AK Jrの生い立ちとスペックを概括したところで、各種ハイレゾ音源を試聴したインプレッションを報告したい。利用したヘッドホンは平面磁界駆動方式ユニット採用の密閉型「OPPO PM-3」、広いレンジで緻密な音を聴かせてくれるブランニューモデルだ。

試聴は密閉型ヘッドホン「OPPO PM-3」を中心に、開放型のAKG K612 PROなどを交えつつ実施した

まずはSteely Danの「Jack Of Speed」(FLAC、96kHz/24bit)。イントロ部分のハイハットが精緻で、スネアのアタックもすばやく収束する。バックに聞こえるベースは低く沈むが輪郭は滲むことなく、ソリッドな印象だ。シングルDAC構成ながら左右の分離感は明快で、ボーカルの定位も鮮やかに決まる。続けて聴いたDaft Punkの「Get Lucky」(WAV、88.2kHz/24bit)も、中低域がもたつくことなく立ち上がり/立ち下がりがすばやい。

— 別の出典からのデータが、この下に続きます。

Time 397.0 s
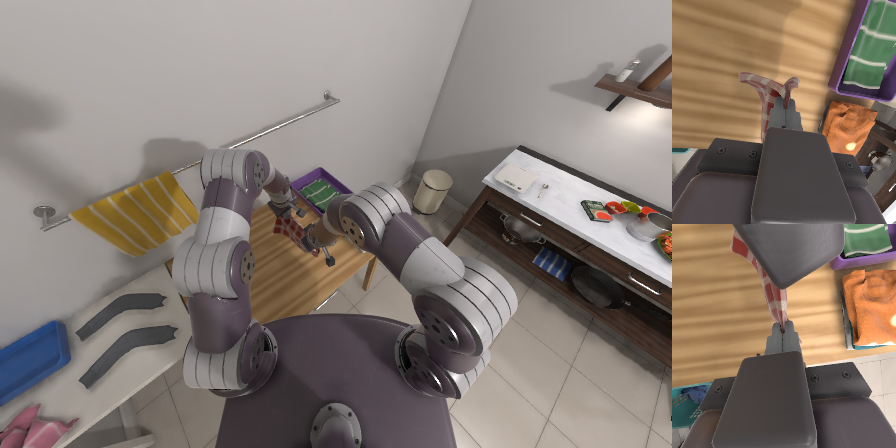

CD音源も好印象。Yutakaの「Brazasia」(ALAC、44.1kHz/16bit)は、倍音成分豊富な和琴の音もすっきり、特定の帯域で押し出しの強さが気になることもなく、CDらしいキレで楽しめた。この曲は他のシステムでアップスケールして聴くこともあるが、SNに優れるAK Jrでは、"素"ならではの魅力を引き出せたように思う。

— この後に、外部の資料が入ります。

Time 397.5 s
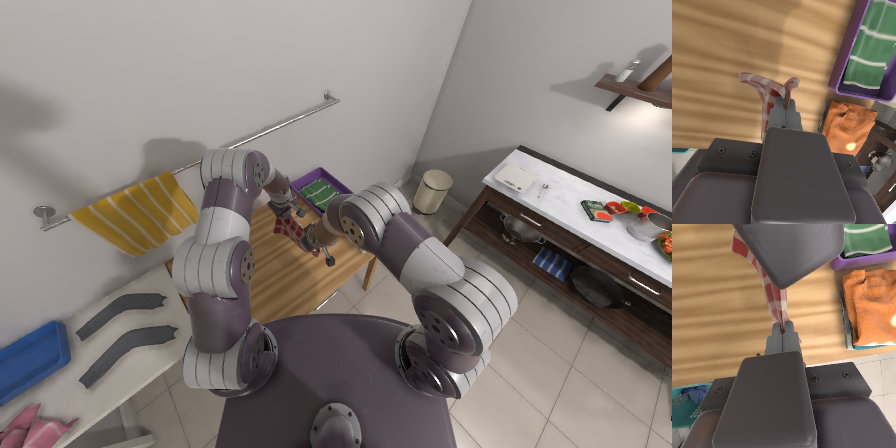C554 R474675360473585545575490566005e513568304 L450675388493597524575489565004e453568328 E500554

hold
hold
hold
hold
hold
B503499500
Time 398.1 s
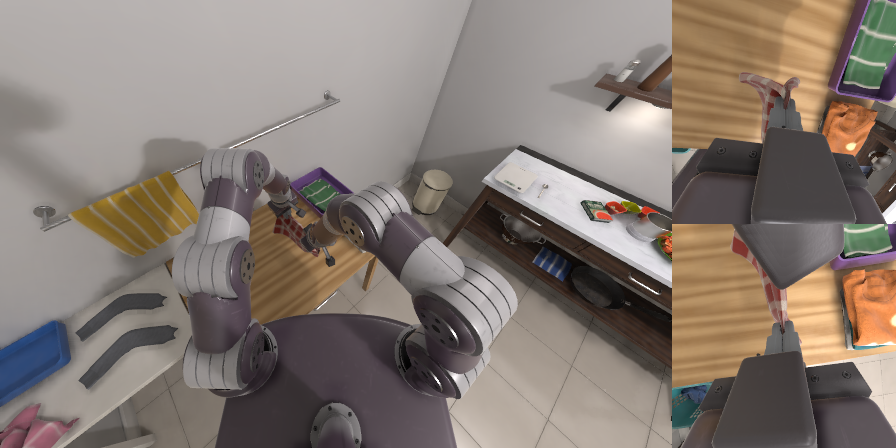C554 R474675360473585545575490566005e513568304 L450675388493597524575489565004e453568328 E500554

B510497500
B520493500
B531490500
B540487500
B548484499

一方、DSD再生は兄貴分に譲る。JiLL-Decoy associationのアルバム「Lining」は、KORG ClarityでDSD録音されただけあって、以前AK240で聴いたときはドラムブラシの微細な音からボーカルのリップノイズまでその生々しさに驚嘆したものだが、DSD 2.8MHzをPCM 88.2kHz/24bitにダウンサンプリングするAK Jrでは、空気感と音場感にどうしても物足りなさを感じてしまう。DSD 5.6MHzに対応しないこともあり、割り切りが必要な部分かもしれない。